4. Comparisons of empirical antibiotics, antibiotic adequacy, and treatment outcomes between the two groups

In community-onset APN, 3rd-generation cephalosporins were the most commonly used empirical antibiotics in both groups (90.2% vs. 80.0%, P = 0.164), followed by carbapenem (6.2% vs. 12.0%, P = 0.389). One hundred thirty-seven cases of E. coli and 24 cases of K. pneumoniae were treated using concordant antibiotics. The adequacy of empirical antibiotics showed 70.6% in E.coli and 96.0% in K. pneumoniae group (P = 0.007).
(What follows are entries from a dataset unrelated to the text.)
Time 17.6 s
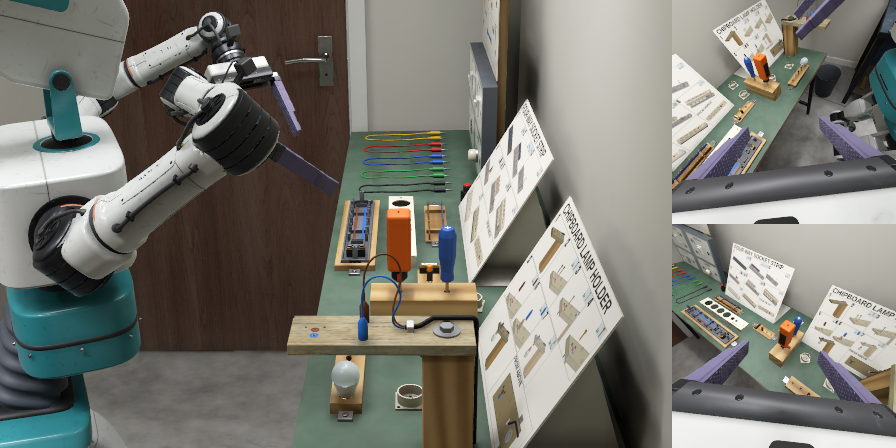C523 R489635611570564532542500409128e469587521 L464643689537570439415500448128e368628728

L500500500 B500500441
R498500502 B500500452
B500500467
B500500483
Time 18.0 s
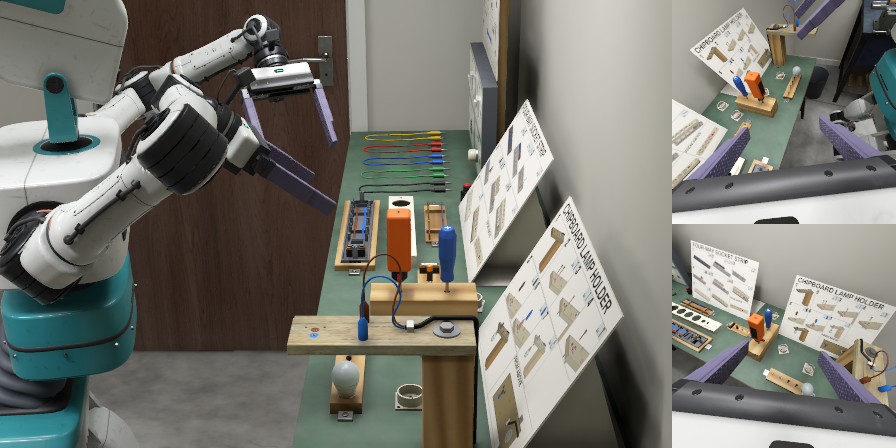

No significant differences between the two groups were observed in the cases with defervescence within 72 hours (75.8% vs. 84.0%, P = 0.360) and acute kidney injury (15.5% vs. 24.0%, P = 0.263). Hospital stay after infection was longer in E. coli than in K. pneumoniae group (12.46 days vs. 10.48 days, P = 0.187). Thirty-day mortality (0.5% vs. 4.0%, P = 0.216) and infection related 30-day mortality (0.0% vs. 6.2%, P = 0.076) showed no significant differences between the two groups. Relapsed UTI within 3 months was more commonly observed in K. pneumoniae when compared to E. coli group with no significance (5.2% vs. 12.0%, P = 0.376).
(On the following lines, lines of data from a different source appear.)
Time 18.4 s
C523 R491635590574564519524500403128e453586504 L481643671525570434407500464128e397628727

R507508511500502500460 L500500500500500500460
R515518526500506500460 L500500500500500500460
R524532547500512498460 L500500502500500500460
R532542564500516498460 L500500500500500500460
In healthcare-associated APN, 3rd-generation cephalosporins were the most commonly used empirical antibiotics in both groups (62.5% vs. 47.7%, P = 0.128), followed by carbapenem (28.1% vs. 27.3%, P = 0.923). Thirty-seven cases of E. coli (57.8%) were treated using concordant antibiotics and 27 cases using discordant antibiotics. Considering these 27 discordant cases, the treatment was modified to definitive antibiotics during hospitalization and 24/27 cases (88.8%) were modified within 72 hours. Thirty cases of K. pneumoniae (60%) were treated using concordant antibiotics, and 20 cases using discordant antibiotics. Among them, 18/20 (90.0%) cases were modified to definitive antibiotics and 15/20 cases (75.0%) were modified within 72 hours. Comparison of the adequacy of empirical antibiotics showed no significant differences between the two groups (P = 0.617). The duration of antimicrobial treatment was longer in the E. coli group than in the K. pneumoniae group (21.4 days vs. 15.6 days, P = 0.003).
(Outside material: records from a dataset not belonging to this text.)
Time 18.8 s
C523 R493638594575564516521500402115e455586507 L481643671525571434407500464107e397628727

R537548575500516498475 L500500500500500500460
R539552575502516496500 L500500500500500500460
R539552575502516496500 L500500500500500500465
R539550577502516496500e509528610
Need for an invasive procedure was observed in 12.5% of E. coli cases and 4.0% of K. pneumoniae cases with no significance (P = 0.182). No significant differences between the two groups were observed in the cases with defervescence within 72 hours and acute kidney injury (Table 5). Hospital stay after infection was longer in K. pneumoniae than in E. coli group (20.2 days vs. 26.1 days, P = 0.124). Thirty-day mortality was significantly higher in K. pneumoniae group. However, infection-related 30-day mortality showed no significant difference between the two groups. Relapsed UTI within 3 months was more commonly observed in E. coli when compared to K. pneumoniae group with no significance (15.6% vs. 6.0%, P = 0.109).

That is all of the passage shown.